I'm struggling with a C program (since I'm new to C...) therefore, I
count on you to help me a hand speeding up this piece, since it's the
bottleneck of the program.
I should give you some extra information
- the arrays m , ha, ad is 1e3 to 1e4 elements long, dependent on the
input. The code I show you below is part of a for loop, looping over
all elements i.
- none of the cases in the switch case construction is likely to occur
more often than the other ones.
- I used cosalfa and sinalfa variables, because I need these values
later in the program, and calculating cos and sin is expensive I
guess ...
- this program runs for a very large numbers of times, so a small
speedup is worth it...

Here's the code:

yp = sqrt(Ri*Ri-(xmo-xmi)*(xmo-xmi))+ymi;
    switch((yi>yp) + 2*(yi<ymi)) {
        case 1:{
            alfa = 0;
            cosalfa = 1;
            sinalfa = 0;
            c = 0;
            x = xi;
            y = yi;
            G = 0;
            r = ((x-xi)*(x-xi)+(y-yi)*(y-yi));
            if (r<(ha*ha)){
                H = ad;}
            else {H = 0;}
            break;}
        case 2:{
            alfa = 0;
            cosalfa = 1;
            sinalfa = 0;
            c = 1;
            x = xi;
            y = yp;
            ti = (vi*cosalfa+vfi*sinalfa);
            G = -m*sgn(ti);
            H = 0;
            break;}
         default:{
            gamma = atan2((yi-ymi),(xmo-xmi));
            x = xmi+Ri*cos(gamma);
            y = ymi+Ri*sin(gamma);
            alfa = atan2((x-xmo),(y-yi));
            cosalfa = cos(alfa);
            sinalfa = sin(alfa);
            x = x+m;
            c = 1;
            ti = (vi*cosalfa+vfi*sinalfa);
            G = -m*sgn(ti);
            H = 0;
            break;}
    }

Thanks in advance,
Kizzie


It would help to see the complete loop and to know more about your
environment: hardware, compiler, optimization settings. But here are
a few things to look at:

* The trick with switching among cases based on boolean conditions
used in arithmetic will probably hide optimization opportunities from
a good compiler. Try simple "if" conditions.

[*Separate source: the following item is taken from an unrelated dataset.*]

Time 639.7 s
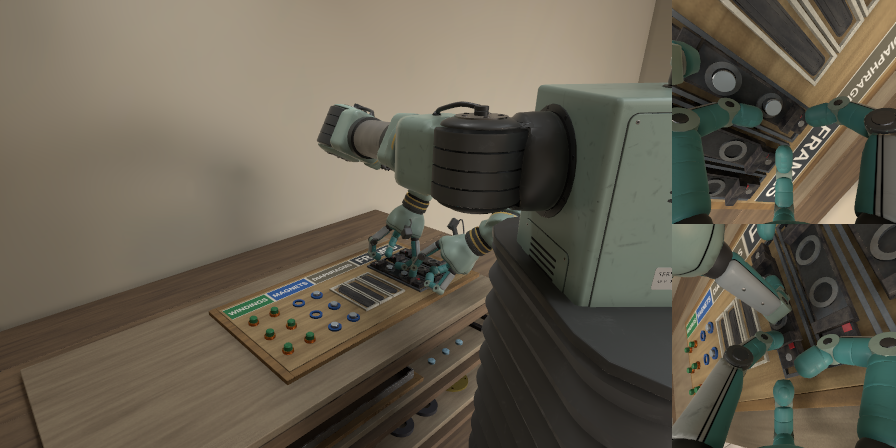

* If this is really the whole body of the for loop, it looks like only
one of the cases will ever be used for all the loop iterations.
Therefore this should be coded as 3 separate loops, not one.

* If the computation can be separated into multiple threads, a multi-
core processor will provide a good speedup for this code.
 
D

David Resnick

Dear all,

I'm struggling with a C program (since I'm new to C...) therefore, I
count on you to help me a hand speeding up this piece, since it's the
bottleneck of the program.

Just checking, but did you ask your compiler to optimize at its
highest level (e.g. try gcc with -O2 or -O3)? Often that is the
easiest way to get a boost if you aren't already doing it.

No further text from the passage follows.